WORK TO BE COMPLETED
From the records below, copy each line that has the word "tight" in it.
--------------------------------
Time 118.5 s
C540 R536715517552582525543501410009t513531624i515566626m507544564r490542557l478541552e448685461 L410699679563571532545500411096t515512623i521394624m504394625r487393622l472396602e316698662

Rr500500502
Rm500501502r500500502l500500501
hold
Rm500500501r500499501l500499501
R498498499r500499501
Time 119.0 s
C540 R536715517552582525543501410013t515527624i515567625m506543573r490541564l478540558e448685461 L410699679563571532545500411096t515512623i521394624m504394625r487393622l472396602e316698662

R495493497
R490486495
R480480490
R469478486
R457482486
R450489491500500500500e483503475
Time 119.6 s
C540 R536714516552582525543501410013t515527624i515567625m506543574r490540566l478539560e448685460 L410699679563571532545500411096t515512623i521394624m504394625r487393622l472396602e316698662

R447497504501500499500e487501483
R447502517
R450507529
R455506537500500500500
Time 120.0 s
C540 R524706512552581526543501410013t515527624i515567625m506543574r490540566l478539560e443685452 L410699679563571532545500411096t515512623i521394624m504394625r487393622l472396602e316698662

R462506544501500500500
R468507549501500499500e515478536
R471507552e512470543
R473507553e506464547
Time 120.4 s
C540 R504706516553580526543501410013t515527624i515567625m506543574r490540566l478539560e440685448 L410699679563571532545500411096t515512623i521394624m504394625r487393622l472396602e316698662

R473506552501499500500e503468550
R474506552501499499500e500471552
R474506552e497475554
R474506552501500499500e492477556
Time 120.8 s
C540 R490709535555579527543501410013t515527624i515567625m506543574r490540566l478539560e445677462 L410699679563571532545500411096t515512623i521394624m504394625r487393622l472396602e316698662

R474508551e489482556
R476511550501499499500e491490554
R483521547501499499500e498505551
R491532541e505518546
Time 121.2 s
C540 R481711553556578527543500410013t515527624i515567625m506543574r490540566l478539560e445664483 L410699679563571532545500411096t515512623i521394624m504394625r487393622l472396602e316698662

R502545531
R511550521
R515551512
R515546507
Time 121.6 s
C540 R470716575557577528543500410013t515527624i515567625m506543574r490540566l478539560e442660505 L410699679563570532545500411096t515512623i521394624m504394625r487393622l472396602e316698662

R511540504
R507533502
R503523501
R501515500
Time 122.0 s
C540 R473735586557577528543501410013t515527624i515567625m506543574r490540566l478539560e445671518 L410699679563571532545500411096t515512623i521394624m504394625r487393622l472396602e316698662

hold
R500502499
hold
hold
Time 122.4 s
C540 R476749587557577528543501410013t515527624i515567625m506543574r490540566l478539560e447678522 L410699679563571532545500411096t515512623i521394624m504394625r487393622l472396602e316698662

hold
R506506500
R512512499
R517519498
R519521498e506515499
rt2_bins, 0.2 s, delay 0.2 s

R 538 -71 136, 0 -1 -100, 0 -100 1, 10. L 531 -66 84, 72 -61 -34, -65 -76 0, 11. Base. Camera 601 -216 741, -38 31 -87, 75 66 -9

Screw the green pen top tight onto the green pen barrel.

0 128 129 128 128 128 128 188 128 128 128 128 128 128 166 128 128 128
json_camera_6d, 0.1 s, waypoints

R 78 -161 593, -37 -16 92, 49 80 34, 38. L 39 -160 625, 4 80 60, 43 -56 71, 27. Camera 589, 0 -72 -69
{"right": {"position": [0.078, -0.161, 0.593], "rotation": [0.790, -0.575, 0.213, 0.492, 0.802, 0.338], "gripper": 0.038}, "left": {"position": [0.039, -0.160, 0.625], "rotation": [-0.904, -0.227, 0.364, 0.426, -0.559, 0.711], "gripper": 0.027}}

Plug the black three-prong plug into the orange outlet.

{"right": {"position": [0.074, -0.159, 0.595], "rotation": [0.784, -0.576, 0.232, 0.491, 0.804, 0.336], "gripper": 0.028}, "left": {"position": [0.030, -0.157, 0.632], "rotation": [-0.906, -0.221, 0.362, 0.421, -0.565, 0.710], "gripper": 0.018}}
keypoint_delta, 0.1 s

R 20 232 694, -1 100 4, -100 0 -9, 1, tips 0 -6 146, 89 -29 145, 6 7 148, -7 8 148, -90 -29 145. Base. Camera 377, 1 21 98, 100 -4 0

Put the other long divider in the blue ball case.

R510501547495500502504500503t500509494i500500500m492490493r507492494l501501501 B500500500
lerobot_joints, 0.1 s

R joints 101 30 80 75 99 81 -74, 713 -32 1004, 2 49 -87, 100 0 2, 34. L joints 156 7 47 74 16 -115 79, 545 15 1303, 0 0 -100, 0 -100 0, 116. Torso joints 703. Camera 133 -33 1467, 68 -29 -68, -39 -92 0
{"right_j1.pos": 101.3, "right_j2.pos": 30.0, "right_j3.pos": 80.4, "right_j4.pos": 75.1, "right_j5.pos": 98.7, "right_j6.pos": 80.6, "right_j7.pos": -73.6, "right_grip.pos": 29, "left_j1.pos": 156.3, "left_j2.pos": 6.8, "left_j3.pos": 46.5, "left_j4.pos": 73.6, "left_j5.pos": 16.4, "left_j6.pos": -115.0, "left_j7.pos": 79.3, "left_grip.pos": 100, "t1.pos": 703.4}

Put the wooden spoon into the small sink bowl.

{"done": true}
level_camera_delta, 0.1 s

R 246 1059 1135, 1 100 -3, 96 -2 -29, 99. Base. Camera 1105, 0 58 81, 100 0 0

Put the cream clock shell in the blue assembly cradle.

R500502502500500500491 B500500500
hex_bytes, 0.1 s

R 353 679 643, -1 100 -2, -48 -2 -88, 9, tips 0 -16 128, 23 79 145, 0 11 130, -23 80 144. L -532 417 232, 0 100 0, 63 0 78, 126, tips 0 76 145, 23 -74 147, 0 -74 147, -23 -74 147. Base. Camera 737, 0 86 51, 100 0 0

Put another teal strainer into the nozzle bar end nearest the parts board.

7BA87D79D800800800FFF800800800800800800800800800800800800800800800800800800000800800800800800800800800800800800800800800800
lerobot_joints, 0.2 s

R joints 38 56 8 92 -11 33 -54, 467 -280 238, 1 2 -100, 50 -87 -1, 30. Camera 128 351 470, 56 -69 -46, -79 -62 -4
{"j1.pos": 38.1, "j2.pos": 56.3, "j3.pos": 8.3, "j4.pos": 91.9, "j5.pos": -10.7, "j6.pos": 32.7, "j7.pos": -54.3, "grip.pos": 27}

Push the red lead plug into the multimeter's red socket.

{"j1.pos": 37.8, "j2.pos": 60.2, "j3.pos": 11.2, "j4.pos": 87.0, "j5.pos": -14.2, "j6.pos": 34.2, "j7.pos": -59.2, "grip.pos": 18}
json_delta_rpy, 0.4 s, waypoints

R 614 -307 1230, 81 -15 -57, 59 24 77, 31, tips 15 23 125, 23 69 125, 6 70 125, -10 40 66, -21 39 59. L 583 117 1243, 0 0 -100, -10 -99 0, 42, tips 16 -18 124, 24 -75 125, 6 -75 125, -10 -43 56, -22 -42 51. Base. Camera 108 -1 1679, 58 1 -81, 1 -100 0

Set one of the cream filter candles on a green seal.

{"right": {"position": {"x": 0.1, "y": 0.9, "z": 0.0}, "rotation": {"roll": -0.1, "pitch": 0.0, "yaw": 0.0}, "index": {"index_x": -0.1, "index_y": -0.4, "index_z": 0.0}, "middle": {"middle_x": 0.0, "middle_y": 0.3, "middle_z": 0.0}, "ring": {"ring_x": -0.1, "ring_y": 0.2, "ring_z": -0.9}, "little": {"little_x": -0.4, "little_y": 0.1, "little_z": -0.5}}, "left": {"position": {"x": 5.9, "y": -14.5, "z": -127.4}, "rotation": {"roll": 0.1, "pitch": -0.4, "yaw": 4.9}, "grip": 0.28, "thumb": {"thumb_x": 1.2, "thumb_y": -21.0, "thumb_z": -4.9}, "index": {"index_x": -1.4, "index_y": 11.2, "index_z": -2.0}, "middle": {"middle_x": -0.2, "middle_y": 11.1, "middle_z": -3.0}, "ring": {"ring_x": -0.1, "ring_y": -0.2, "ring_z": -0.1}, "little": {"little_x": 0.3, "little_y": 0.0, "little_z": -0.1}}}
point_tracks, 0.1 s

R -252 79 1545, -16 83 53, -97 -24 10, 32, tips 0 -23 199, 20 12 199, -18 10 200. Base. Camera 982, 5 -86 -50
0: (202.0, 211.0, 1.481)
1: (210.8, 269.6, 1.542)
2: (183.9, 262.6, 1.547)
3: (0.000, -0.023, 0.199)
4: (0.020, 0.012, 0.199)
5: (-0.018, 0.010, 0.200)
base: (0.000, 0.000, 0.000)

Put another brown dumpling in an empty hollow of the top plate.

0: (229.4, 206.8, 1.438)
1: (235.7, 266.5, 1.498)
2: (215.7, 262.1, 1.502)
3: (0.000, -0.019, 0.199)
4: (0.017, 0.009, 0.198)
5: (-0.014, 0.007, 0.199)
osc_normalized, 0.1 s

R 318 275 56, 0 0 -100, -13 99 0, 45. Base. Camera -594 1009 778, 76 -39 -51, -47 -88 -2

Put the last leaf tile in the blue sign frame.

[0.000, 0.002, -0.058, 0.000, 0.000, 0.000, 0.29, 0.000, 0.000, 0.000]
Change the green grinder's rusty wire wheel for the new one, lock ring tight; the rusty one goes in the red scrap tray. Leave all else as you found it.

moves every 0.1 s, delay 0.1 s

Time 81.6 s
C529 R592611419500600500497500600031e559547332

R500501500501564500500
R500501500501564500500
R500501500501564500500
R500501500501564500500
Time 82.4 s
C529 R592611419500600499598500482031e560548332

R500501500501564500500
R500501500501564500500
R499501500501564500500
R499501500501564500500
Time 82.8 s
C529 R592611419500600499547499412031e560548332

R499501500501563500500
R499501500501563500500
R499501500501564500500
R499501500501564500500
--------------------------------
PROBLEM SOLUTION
Screw the green pen top tight onto the green pen barrel.
Change the green grinder's rusty wire wheel for the new one, lock ring tight; the rusty one goes in the red scrap tray. Leave all else as you found it.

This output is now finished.